Se han vertido ríos de tinta en torno a la figura de Pedro González de Mendoza, y muy especialmente han sido autores alcarreños quienes han hecho tal. Siempre desgranando, tras la relación de su vida y hechos, el elogio y la admiración sin límites. Pasa hasta ahora, pues, poco menos que por santo y padre de la patria. Realmente es muy difícil de juzgar rectamente la figura ingente de este hombre, pues brilla en su biografía el carácter de energía y la ternura; la generosidad del grande y la ambición personalista y de clan; el amor auténtico a la cultura y las artes junto al maquiavelismo político y el pluriempleo más escandaloso en cuestiones religiosas.

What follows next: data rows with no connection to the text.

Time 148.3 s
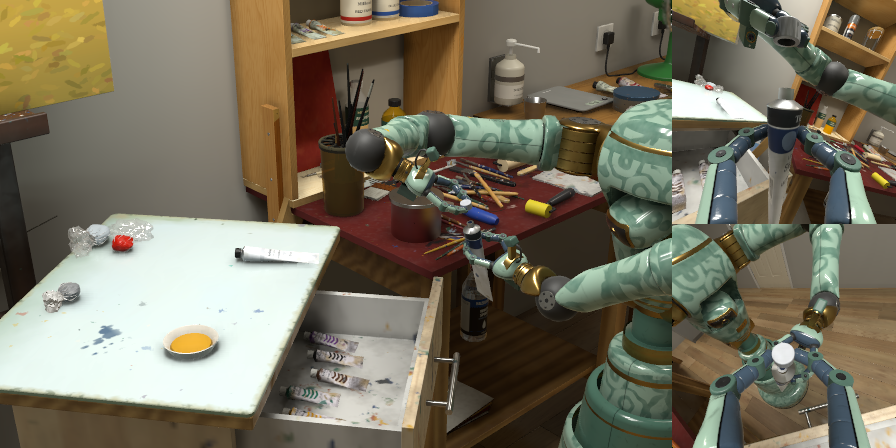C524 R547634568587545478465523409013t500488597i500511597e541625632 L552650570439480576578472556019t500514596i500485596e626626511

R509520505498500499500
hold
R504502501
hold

Todo ello se explica conociendo la fecha de su vida y hechos: es la segunda mitad del siglo XV, y él es, por tanto, el producto paradigmático de una época, el hombre del Renacimiento en Castilla. Su padre don Iñigo López de Mendoza, primer marqués de Santillana, había sido pionero en la introducción de este movimiento en Castilla, y otros Mendozas se distinguieron en aspectos diversos de esta venida. El Cardenal va a tener sobre sí todos los rasgos: político de altura, eclesiástico, literato e introductor de artes y artistas en su tierra. Sin profundidad en los detalles, pero con la intención de clarificar la ambigua y ejemplarizante postura renaciente del Mendoza más grande, damos ahora su biografía con los datos esenciales que nos le sitúen, esperemos que definitivamente, en el lugar que le corresponde. No fue un santo, ni tampoco un demonio. Tuvo inteligencia a raudales, y la usó. Pero también tenía, y dio muestras de ella, una soberbia insufrible. Ambicioso para sí y los suyos de prebendas, riquezas y poder. Pero generoso a la hora de conceder puestos, de levantar monasterios y crear obras de arte. Quedó su carrera ceñida a Castilla, porque aquí quiso él llegar hasta lo más alto. Podría, sin duda, haber llegado a ser Papa, pero prefirió manejar los asuntos de la Iglesia a la sombra de los Católicos Reyes. Y al fin, como cada cual, y en ambiente milagrero y profético, murió y se quedó prendido en las crónicas y en las interpretaciones de la historia.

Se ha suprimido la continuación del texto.